How long have Marlo Thomas and Phil Donahue been married? Marlo Thomas and Phil Donahue married on May 21, 1980, making their marriage over 45 years long as of 2025. Both have spoken publicly about the fact that mutual respect and genuine independence within the relationship have been key to its longevity.
What Her Story Actually Teaches Us
Marlo Thomas spent her career proving that you don’t have to shrink yourself to fit someone else’s expectations — not on television, not in philanthropy, not in marriage.
She built something with That Girl that didn’t exist before she arrived. She carried her father’s dream forward at St. Jude and made it bigger and more impactful than he could have managed alone. She wrote books that actually helped people. She raised a family while doing all of it.
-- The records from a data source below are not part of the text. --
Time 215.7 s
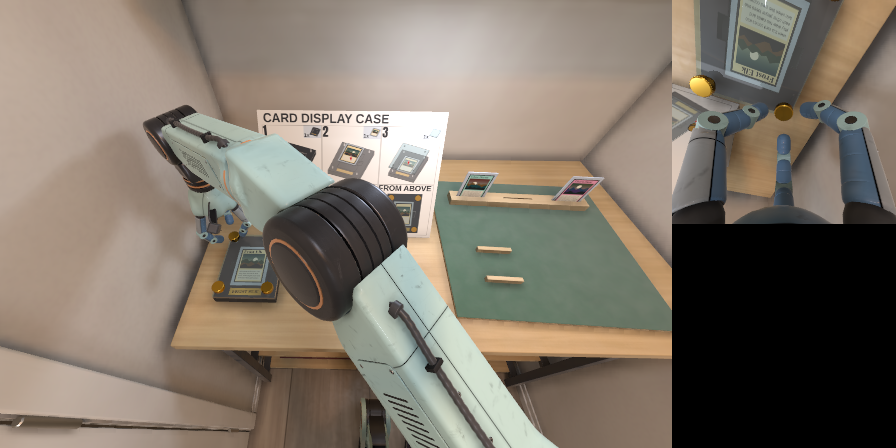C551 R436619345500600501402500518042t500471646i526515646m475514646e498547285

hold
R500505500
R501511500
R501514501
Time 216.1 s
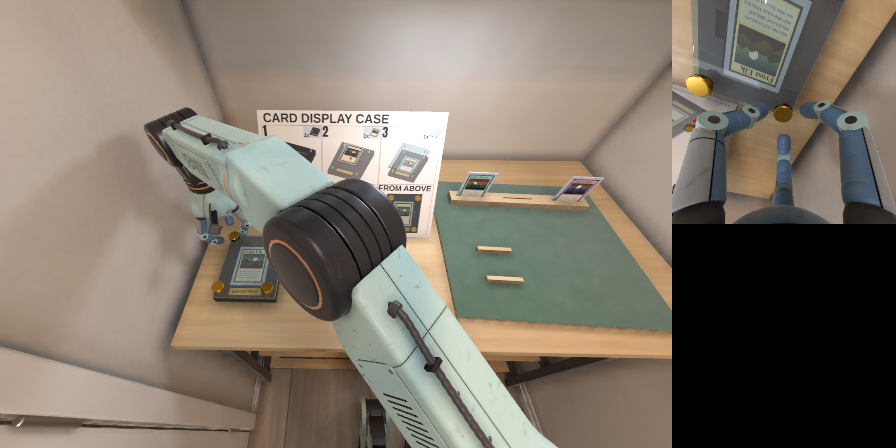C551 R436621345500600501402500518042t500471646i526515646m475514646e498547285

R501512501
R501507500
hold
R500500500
If you’re looking for a role model who doesn’t require you to believe in perfection — just persistence — Marlo Thomas is one of the most honest examples you’ll find.
Her life isn’t a fairytale. It’s a blueprint.
Take another look at how she handled creative control, how she chose to walk away from success when success was compromising her values, and how she showed up for St. Jude year after year without fanfare. Then ask yourself: what would you do differently if you borrowed even a little of that approach?